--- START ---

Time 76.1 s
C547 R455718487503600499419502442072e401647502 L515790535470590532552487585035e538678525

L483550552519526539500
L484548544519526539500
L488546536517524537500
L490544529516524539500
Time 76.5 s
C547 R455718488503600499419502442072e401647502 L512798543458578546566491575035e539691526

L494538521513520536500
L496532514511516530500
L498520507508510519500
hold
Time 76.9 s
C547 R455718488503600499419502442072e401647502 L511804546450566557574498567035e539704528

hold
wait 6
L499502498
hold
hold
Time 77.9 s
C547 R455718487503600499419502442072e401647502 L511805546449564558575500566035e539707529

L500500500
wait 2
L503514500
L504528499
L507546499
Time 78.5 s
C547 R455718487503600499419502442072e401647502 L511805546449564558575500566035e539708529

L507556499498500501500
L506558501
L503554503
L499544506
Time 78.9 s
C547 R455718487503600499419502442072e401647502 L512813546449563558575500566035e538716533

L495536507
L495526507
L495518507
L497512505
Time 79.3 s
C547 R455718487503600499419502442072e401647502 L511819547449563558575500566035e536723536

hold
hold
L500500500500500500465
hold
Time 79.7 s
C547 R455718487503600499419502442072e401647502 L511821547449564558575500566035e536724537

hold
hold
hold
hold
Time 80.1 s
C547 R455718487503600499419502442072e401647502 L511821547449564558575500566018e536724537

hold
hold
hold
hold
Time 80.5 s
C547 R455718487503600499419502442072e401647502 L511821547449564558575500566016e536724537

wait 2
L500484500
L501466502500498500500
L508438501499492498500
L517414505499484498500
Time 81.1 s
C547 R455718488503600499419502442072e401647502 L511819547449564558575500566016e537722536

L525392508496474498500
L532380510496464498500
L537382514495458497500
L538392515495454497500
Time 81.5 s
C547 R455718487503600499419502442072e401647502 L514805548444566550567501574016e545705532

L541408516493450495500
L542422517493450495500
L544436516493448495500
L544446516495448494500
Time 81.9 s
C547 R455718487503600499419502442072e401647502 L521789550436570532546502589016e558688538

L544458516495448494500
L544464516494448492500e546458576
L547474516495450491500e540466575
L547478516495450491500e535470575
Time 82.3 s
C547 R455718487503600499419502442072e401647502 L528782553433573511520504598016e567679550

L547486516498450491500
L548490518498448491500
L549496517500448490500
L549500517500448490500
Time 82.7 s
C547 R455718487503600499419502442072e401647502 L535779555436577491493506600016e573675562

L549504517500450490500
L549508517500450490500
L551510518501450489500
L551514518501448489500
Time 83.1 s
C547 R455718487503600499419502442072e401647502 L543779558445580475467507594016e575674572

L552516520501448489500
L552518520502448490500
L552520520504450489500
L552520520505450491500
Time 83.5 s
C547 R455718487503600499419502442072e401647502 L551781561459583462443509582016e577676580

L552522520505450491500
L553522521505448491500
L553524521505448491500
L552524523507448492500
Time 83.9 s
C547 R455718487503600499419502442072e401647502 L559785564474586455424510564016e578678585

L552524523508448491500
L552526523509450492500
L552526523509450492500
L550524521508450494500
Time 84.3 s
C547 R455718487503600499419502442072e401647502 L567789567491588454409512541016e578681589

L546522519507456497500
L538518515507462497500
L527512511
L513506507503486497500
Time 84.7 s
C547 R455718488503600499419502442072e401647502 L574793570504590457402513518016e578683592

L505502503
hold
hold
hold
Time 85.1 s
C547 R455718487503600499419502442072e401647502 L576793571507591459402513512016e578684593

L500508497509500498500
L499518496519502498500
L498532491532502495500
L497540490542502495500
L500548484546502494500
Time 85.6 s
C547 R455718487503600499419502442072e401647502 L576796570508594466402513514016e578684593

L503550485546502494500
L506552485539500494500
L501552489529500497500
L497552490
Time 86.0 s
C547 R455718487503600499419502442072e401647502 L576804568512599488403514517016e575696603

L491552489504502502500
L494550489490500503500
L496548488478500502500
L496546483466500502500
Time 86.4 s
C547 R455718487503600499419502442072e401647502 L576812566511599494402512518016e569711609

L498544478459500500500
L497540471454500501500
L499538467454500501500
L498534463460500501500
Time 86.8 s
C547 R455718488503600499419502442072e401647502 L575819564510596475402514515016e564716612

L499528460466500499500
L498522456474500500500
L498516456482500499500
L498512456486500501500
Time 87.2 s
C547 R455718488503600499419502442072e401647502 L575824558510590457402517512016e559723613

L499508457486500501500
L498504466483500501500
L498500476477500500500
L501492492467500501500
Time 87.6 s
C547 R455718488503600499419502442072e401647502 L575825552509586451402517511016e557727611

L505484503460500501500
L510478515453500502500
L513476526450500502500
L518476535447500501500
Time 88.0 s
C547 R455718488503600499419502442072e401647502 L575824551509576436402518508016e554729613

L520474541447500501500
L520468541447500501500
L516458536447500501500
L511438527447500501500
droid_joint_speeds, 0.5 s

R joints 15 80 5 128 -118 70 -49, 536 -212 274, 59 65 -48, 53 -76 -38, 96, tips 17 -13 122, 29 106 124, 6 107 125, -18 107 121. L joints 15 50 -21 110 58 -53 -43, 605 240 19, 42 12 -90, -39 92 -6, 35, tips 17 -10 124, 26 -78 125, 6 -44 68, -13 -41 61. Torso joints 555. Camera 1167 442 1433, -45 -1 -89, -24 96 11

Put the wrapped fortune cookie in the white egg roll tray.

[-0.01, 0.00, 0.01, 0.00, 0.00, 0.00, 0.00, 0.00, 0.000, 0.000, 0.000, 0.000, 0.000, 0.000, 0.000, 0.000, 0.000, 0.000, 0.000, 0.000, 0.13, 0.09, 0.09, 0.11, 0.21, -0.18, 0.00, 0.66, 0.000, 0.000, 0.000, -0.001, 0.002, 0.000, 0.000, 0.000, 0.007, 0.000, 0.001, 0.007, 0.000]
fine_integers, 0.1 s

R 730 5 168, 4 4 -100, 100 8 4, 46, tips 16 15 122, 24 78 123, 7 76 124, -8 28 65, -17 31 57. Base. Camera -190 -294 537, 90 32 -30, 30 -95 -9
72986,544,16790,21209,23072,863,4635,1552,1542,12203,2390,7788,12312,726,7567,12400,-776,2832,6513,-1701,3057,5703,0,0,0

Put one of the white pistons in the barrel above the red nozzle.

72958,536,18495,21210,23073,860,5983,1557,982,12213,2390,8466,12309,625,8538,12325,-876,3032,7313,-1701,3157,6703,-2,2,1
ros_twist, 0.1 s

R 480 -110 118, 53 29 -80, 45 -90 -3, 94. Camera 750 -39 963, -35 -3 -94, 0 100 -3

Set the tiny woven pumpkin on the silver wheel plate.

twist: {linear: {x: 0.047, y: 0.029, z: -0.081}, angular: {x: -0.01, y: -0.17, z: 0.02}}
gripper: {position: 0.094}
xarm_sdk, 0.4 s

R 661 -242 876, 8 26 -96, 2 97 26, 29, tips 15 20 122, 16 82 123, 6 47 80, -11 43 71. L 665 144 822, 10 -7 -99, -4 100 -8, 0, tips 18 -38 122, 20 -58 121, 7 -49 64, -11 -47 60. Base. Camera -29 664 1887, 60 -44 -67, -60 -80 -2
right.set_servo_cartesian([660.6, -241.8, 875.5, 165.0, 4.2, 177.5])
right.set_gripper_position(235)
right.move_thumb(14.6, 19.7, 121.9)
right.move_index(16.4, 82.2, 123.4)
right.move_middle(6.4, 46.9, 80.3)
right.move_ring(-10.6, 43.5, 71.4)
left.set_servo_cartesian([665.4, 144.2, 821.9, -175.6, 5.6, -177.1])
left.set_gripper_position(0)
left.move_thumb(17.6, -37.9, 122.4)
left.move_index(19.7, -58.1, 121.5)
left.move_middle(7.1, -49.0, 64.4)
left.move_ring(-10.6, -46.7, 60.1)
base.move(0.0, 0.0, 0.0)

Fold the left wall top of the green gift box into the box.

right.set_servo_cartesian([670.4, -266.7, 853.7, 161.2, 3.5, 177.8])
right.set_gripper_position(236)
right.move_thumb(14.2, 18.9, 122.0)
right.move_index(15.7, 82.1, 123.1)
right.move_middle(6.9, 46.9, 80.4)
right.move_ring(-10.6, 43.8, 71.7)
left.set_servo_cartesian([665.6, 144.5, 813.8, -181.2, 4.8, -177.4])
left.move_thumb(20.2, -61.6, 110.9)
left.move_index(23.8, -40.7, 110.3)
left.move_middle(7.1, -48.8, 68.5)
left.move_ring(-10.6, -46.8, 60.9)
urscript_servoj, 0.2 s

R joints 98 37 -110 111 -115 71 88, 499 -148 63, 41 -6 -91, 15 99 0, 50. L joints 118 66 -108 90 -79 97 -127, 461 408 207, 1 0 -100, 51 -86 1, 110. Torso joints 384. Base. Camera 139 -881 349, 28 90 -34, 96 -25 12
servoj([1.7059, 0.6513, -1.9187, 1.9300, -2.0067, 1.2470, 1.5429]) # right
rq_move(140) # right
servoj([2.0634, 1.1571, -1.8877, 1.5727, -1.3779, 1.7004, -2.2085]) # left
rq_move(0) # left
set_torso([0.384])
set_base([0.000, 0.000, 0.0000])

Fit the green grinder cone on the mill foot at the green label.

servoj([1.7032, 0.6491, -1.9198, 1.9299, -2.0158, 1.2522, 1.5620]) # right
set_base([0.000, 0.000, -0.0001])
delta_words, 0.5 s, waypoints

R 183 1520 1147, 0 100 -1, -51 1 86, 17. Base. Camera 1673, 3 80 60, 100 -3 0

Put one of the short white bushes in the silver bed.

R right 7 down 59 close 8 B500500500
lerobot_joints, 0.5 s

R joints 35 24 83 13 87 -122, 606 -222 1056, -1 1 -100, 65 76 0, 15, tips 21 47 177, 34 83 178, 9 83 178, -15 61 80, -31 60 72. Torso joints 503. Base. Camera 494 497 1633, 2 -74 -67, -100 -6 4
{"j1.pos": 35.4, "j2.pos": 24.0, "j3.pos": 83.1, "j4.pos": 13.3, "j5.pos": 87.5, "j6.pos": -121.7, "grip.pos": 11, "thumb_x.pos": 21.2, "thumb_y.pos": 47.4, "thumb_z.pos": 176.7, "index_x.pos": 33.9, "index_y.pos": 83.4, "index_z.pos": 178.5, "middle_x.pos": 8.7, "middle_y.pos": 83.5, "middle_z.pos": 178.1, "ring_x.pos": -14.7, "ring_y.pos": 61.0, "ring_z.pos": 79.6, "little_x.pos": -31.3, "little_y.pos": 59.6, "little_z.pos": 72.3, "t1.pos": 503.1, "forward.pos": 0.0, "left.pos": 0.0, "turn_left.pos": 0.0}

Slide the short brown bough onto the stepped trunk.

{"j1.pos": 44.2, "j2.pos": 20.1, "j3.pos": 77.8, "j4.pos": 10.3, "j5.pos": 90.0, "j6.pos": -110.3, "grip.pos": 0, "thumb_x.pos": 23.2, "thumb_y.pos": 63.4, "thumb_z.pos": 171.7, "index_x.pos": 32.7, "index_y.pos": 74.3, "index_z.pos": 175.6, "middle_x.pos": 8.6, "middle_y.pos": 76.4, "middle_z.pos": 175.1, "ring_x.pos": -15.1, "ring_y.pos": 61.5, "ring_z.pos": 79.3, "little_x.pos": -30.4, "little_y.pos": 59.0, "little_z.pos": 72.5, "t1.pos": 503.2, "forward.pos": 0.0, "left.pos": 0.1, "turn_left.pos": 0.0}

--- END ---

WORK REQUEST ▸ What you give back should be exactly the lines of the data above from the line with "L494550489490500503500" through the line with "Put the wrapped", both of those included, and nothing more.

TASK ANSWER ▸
L494550489490500503500
L496548488478500502500
L496546483466500502500
Time 86.4 s
C547 R455718487503600499419502442072e401647502 L576812566511599494402512518016e569711609

L498544478459500500500
L497540471454500501500
L499538467454500501500
L498534463460500501500
Time 86.8 s
C547 R455718488503600499419502442072e401647502 L575819564510596475402514515016e564716612

L499528460466500499500
L498522456474500500500
L498516456482500499500
L498512456486500501500
Time 87.2 s
C547 R455718488503600499419502442072e401647502 L575824558510590457402517512016e559723613

L499508457486500501500
L498504466483500501500
L498500476477500500500
L501492492467500501500
Time 87.6 s
C547 R455718488503600499419502442072e401647502 L575825552509586451402517511016e557727611

L505484503460500501500
L510478515453500502500
L513476526450500502500
L518476535447500501500
Time 88.0 s
C547 R455718488503600499419502442072e401647502 L575824551509576436402518508016e554729613

L520474541447500501500
L520468541447500501500
L516458536447500501500
L511438527447500501500
droid_joint_speeds, 0.5 s

R joints 15 80 5 128 -118 70 -49, 536 -212 274, 59 65 -48, 53 -76 -38, 96, tips 17 -13 122, 29 106 124, 6 107 125, -18 107 121. L joints 15 50 -21 110 58 -53 -43, 605 240 19, 42 12 -90, -39 92 -6, 35, tips 17 -10 124, 26 -78 125, 6 -44 68, -13 -41 61. Torso joints 555. Camera 1167 442 1433, -45 -1 -89, -24 96 11

Put the wrapped fortune cookie in the white egg roll tray.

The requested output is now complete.